I have to prove using Rolle theorem that the equation $x^3-3x+4=0$ does not have more than one solution in $[-1,1]$.
By looking at similar problems (here for example) i supposed that the equation does have two solution $x_1$ e $x_2$ such as $f(x_1)=f(x_2)=0$
Then i computed $f'(x) = 3x^2-3$
How can i proceed now? Similar problems that i have seen proved the contradiction by showing that $f'(x)$ was stricly positive or negative
You are certainly in the right direction, we have to prove that the equation $x^3 - 3x + 4$ does not have 2 roots $\in [-1,1]$. Rolle's theorem is stated as : if $\exists$ 2 values of x (let a,b) such that f(a) = f(b) then $\exists$ some c $\in (a,b)$ such that f'(c) = $0$.
Now let us assume there are 2 or more roots of (let f(x) = )$x^3-3x+4 \in [-1,1]$. Let us say 2 of them are $\alpha \ \& \ \beta$ with $\alpha < \beta$.
$\therefore f(\alpha) = f(\beta) = 0$.
As both $\alpha \ \& \ \beta \in [-1,1] \implies [\alpha, \beta] \subseteq [-1,1]$.

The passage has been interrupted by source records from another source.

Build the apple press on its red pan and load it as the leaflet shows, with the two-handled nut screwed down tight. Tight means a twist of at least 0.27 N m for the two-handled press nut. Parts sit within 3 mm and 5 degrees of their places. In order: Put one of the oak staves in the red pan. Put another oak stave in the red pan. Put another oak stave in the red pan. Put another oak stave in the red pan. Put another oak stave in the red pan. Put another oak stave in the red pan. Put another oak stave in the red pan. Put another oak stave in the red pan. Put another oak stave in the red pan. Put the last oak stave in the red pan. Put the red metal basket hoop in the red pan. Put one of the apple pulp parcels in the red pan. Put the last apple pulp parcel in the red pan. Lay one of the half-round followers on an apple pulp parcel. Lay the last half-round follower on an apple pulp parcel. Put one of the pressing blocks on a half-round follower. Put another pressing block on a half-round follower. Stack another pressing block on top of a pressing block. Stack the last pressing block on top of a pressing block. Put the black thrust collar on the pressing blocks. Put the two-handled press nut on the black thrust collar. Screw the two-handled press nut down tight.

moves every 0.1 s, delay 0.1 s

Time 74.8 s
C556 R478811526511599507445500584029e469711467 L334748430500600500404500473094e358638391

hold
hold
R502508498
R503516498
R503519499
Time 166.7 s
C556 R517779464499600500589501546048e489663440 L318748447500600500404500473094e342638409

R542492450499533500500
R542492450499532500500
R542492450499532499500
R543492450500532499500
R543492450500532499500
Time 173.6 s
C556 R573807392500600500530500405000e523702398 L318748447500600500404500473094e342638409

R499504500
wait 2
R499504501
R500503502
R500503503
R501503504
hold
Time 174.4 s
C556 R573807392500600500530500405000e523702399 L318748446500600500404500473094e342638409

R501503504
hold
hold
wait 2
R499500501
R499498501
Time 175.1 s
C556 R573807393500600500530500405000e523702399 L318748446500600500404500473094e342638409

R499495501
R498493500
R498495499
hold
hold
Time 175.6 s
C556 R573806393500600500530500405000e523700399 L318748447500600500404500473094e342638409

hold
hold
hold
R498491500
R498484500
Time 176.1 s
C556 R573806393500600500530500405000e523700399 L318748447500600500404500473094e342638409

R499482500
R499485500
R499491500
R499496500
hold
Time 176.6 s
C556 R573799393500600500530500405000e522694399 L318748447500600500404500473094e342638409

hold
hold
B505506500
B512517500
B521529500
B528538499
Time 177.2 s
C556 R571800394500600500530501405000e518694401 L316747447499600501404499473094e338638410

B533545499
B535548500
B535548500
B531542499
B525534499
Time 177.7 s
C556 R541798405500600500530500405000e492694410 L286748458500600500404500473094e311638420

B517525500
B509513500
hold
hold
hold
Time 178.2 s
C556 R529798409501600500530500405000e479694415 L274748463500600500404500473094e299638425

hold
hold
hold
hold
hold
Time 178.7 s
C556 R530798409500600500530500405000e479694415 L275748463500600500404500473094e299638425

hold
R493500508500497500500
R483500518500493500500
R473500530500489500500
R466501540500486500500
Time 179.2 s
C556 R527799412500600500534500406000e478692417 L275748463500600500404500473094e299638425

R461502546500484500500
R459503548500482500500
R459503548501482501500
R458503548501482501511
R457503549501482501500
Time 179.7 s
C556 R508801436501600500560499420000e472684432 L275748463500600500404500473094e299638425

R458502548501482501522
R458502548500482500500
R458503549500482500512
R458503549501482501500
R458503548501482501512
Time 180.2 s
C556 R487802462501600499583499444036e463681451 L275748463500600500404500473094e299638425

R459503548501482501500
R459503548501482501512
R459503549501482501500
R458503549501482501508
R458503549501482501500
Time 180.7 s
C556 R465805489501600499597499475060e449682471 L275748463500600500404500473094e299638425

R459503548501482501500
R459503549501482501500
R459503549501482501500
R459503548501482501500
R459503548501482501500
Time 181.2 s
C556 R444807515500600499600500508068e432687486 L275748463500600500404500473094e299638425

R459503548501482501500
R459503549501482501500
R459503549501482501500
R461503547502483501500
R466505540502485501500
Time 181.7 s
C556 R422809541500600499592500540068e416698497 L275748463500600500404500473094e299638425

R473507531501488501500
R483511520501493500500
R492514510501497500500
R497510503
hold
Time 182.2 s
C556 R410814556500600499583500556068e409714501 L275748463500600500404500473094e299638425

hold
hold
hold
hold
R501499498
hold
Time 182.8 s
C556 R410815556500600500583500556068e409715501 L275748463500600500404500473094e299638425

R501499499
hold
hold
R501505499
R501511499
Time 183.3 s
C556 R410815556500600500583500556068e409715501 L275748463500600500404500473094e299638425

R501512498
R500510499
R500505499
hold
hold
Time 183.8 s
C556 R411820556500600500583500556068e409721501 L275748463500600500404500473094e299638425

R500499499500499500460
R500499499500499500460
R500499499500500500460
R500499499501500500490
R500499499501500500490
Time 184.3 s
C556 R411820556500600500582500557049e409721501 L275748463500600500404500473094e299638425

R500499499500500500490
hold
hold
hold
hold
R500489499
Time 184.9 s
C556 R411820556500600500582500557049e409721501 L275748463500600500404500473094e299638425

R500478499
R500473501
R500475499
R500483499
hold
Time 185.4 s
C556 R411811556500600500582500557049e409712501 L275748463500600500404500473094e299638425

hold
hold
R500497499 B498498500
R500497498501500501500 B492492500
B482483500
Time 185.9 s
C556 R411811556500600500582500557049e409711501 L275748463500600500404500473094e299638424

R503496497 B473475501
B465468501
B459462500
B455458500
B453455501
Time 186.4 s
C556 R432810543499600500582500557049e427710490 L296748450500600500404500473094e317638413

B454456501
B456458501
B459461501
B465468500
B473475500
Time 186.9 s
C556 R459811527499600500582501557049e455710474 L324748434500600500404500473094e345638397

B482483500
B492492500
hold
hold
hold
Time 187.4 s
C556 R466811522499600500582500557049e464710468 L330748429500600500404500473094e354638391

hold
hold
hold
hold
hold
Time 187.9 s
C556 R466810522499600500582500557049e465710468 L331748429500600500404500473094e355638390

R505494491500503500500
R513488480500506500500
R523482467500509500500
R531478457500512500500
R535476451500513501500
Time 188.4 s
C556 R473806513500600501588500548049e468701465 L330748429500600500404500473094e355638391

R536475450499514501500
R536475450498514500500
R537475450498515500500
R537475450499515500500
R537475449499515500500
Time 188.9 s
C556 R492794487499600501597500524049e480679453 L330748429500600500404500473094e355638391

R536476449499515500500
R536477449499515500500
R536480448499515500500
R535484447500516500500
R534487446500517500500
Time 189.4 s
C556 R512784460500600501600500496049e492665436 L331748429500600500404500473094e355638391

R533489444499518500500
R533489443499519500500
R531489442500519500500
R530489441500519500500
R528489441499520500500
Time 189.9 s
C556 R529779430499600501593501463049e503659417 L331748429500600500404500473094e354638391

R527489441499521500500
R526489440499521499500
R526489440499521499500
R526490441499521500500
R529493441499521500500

Now using Rolle's theorem in $[\alpha, \beta]$ (as $f(\alpha) = f(\beta)$) we get $\exists$ some c $\in (\alpha, \beta)$ such that $f'(c) = 0$
You correctly calculated f'(x) to be $3x^2-3$.
Taking 3 common we get $f'(x) = 3(x^2-1)$. Factorising this, we get $f'(x) = 3(x-1)(x+1)$
But we know $(x-1)(x+1) \leq 0 \in [-1,1]$
So we find that f'(x) is only $0$ at boundary points of interval [-1,1] and for x $\in (-1,1)$ it is < $0$.
This is a contradiction to the above statement that $\exists$ some c $\in (-1,1)$ such that $f'(c) = 0$.
Thus not more than 1 root of f(x) exists in [-1,1].
Note :- x $\in (a,b) \implies x \in [a,b] - \{a,b\}$ i.e. x can be anything between but not including a and b.